Definition with open intervals
If the intervals of A are defined as open, (as indicated above in Endpoints) a left endpoint of an open complete interval of A is the right endpoint of infinitely many closed intervals. None of these intervals can be intervals of A, but at least one of them can be an interval of B. The only one of these intervals that can be an interval of B is the single point degenerate closed interval that is that endpoint. Similarly, every right endpoint of an open interval of A is the left endpoint of infinitely many closed intervals, and the only interval of these that can be an interval of B is the single point degenerate closed interval that is that endpoint. (Footnote: One can also reach the same conclusion by the following: If the intervals of A are defined as open, then by the definition of an open interval, the left irrational endpoint of a complete interval of A cannot be in A, and hence must be an irrational degenerate single point of the set B, and it follows that that point must also be the right endpoint of an open complete interval of A. In this case, we have a set A of open non-degenerate intervals, and a set B of closed degenerate intervals. )
Definition with closed intervals
Following the same analysis, if the intervals of A are defined as closed, (as indicated above in Endpoints) then every left endpoint of a closed interval of A is the right endpoint of infinitely many open intervals.
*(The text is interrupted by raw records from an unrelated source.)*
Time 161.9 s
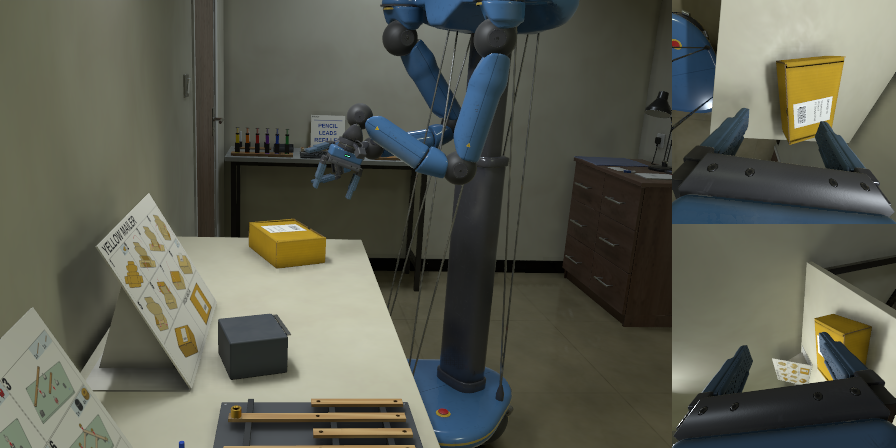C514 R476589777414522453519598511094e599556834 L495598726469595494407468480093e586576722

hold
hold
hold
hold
But no such point can be a right endpoint of any open interval of B, since there can be no open intervals in B. The same applies to right endpoints of closed intervals of A. (Footnote: It is worth noting that some people get confused between this case and the case of sets whose points are all degenerate intervals, which is the case for the set Q of all rationals and the set I of all irrationals. That is a completely different case; while every rational is the left endpoint of a closed interval of Q, and hence it is the right endpoint of infinitely many open intervals, there are no intervals of I that can be any such interval, since all intervals of I are closed. The same applies for a rational being the right endpoint of a closed interval of Q, and the argument also applies for any irrational in I.)
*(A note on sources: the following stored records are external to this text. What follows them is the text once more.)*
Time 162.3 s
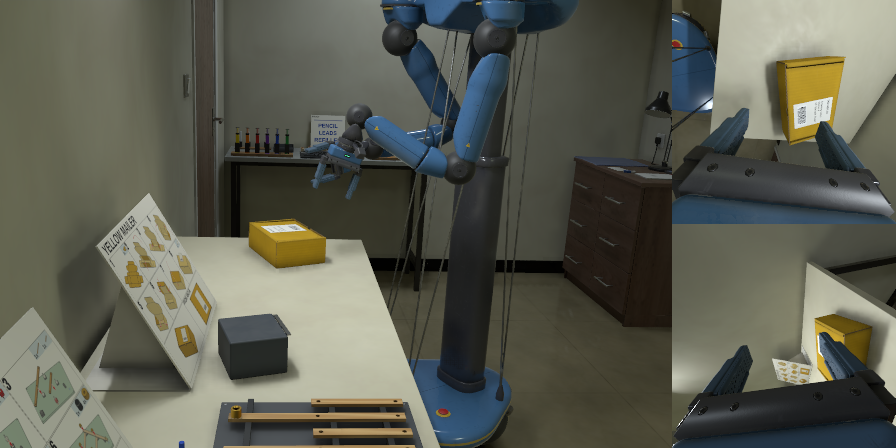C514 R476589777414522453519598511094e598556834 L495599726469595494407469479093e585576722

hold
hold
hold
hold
At this point we recall that we did the above analysis under the assumption that we could ignore the contradiction that the endpoints of the intervals of A are defined as being rational, while the definition also results in the conclusion that endpoints of any complete interval of A cannot be rational.
This is a contradiction that demonstrates that there can be no set A that satisfies the above definition of a set A, regardless of whether the definition is in terms of open or closed intervals. Furthermore, it cannot be an ‘empty set’, (Footnote: For more on the ‘empty set’, see the page: The ‘Empty Set’.) since the interval for the first n in the enumeration is in the set, and the other intervals are defined as being added to that set, and points are never removed.
It is easy to see that by adding to the definition some finite upper limit on the value of n, we can have a definition that defines a perfectly well-defined set. So it is clear that the cause of the contradiction lies with the failure to define what happens with limitlessly many n, as for the definition on the page Lebesgue measure. I explain in Understanding Limits and Infinity how the inclusion of limits in the definitions of the set A, either with open intervals or closed intervals, gives logically coherent definitions without any resultant contradictions.
The Origins of Transfinite Numbers shows how misunderstandings regarding the unions or intersections involving infinitely many sets originated and later became ingrained into mathematics.